I encountered some challenges writing color DICOM images to file using GDCMImageIO.
The current implementation of the GDCMImageIO assumes three channel images have a photometric interpretation value of RGB, see here. I have images that are YBR_FULL_422 and I would like to write them as such (the writer simply ignores my settings for this DICOM tag in the meta-data dictionary).
My question is, is this a bug or a feature?
If a bug, I would modify the writer to use the value of the photometric interpretation from the dictionary (RGB would remain as default if this tag isn’t in the dictionary).
If a feature, I would modify the documentation to say that the user should convert the color data to the RGB colorspace defined by the DICOM standard before writing to file.
I believe the resolution there was to define loading all color images as RGB images into ITK as the expected behavior. The YBR_FULL_422 encoding is an opponent color format which be considered a perceptually compressed pixel encoding giving more resolution to Brightness or Lightness where humans have the most discriminatory resolution. So one can consider it a compressed RGB image.
Apparently the above patch has not been updated and merged into ITK yet.
What is in the ITK Image buffer should be described by the ImageIO::PixelType(set in the ImageFileWriter) and in the meta-data dictionary. Unfortunately, the ImageIO::Pixel type does not support for opponent color spaces there.
I’m concluding that your proposal to describe the buffer with a DICOM specific metadata tag should not be done. Now there are other areas related to handling RGB encodings that certainly need cleanup, definitions and improvement where the big picture of consistent behavior needs to be considered.
I was reading about YBR_FULL_422, the opponent color channels are actually and 1/2 the resolution in “x” of the luminance (Y) channel.
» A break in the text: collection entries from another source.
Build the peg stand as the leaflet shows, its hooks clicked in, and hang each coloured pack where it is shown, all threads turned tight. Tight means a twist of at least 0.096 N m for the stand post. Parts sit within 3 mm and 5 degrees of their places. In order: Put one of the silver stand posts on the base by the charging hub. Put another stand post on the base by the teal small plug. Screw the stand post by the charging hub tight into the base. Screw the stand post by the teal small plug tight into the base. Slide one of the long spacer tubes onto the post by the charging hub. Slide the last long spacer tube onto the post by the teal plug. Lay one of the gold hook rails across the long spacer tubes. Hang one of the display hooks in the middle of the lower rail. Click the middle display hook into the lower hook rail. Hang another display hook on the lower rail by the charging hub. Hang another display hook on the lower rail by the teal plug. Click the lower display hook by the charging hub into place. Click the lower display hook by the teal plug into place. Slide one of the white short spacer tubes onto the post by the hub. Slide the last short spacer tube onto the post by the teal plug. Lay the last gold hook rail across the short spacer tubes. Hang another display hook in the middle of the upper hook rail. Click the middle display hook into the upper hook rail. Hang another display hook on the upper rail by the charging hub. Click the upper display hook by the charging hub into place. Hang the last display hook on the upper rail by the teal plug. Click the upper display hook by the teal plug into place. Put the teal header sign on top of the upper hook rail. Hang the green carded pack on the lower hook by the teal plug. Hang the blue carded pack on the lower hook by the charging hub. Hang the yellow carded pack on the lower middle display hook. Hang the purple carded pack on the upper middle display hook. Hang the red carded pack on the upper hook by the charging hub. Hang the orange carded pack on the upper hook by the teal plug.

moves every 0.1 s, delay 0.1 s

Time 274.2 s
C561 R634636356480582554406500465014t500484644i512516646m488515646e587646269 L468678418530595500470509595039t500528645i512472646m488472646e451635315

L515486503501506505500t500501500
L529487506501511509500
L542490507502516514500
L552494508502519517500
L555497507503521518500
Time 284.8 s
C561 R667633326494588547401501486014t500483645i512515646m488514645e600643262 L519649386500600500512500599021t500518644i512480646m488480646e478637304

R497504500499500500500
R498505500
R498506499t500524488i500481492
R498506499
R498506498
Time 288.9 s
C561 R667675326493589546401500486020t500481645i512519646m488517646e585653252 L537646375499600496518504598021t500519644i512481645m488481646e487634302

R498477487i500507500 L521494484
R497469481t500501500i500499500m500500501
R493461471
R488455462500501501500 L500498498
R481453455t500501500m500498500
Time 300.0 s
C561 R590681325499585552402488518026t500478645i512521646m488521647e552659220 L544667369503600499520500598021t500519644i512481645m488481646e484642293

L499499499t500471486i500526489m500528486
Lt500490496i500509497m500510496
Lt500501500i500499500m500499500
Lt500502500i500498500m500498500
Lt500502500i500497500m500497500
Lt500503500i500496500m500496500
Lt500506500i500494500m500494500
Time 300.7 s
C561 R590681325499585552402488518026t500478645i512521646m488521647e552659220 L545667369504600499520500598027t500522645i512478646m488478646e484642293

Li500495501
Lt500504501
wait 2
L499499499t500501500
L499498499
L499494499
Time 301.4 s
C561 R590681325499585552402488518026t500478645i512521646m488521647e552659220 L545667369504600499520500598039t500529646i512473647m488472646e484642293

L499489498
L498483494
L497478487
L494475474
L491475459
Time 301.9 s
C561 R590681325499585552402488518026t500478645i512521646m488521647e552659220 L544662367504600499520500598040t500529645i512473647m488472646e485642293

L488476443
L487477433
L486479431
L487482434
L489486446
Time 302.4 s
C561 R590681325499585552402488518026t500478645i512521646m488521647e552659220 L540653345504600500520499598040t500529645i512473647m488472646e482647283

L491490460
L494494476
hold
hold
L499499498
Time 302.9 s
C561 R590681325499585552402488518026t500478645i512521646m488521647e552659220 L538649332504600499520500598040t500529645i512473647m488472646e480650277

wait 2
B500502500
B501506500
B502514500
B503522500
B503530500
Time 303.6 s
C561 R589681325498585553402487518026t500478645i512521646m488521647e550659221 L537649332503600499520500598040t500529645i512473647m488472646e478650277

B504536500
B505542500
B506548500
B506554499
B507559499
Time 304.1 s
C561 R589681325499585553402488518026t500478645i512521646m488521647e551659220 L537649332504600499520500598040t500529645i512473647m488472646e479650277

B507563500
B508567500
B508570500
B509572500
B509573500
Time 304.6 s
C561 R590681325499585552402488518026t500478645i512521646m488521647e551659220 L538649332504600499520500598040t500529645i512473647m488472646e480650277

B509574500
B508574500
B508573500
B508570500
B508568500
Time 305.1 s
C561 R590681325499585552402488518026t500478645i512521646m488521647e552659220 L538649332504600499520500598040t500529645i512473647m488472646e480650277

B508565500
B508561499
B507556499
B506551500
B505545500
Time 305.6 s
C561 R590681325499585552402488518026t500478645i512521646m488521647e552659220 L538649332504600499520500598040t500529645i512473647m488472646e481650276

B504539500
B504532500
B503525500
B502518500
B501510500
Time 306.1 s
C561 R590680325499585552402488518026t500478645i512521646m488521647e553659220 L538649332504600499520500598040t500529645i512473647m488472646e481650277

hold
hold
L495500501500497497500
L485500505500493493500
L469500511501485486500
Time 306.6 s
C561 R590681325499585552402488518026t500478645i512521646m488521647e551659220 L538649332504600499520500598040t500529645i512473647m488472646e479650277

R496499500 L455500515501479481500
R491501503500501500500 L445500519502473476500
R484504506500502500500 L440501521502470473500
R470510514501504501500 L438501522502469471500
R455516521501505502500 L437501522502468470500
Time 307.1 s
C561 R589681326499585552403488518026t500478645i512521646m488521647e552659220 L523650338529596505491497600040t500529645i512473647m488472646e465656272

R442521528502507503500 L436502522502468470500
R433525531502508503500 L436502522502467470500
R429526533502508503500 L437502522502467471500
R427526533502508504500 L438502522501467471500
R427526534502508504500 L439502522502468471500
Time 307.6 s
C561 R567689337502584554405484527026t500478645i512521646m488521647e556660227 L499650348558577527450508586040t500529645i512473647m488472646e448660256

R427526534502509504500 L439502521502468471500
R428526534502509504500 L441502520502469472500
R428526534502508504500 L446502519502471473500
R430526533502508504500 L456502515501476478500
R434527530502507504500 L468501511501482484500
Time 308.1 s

So technically, your ITK image is just YBR not in the 422 sampling.
As @blowekamp already mentioned above the data in ITK image is 888, greenish blue or not. Experimentally, with low level GDCM, is possible to generate lossy Jpeg (YBR_FULL_422) and RLE (YBR_FULL) files, not sure 100% that the files are ideal, in GDCM code are many comments and FIXMEs, @mathieu.malaterre knows more. Tested the files with many good viewers without problems.
Input for Jpeg before change transfer syntax was correct RGB, for RLE greenish blue 888. Again, all experimental.
Edit
many viewers can also open YBR_FULL in uncompressed data, it is not really legal, but i tried and many could open such file. Do get this just save greenish blue data (in ITK e.g.) and replace photometric interpretation with YBR_FULL, may work.
Edit
GdcmIO in ITK has RLE compression option (and doesn’t have lossy Jpeg), probably the best way to save YBR image were to use RLE compression with greenish blue data as input and set photometric interpretation manually to YBR_FULL. Should be valid file, i guess.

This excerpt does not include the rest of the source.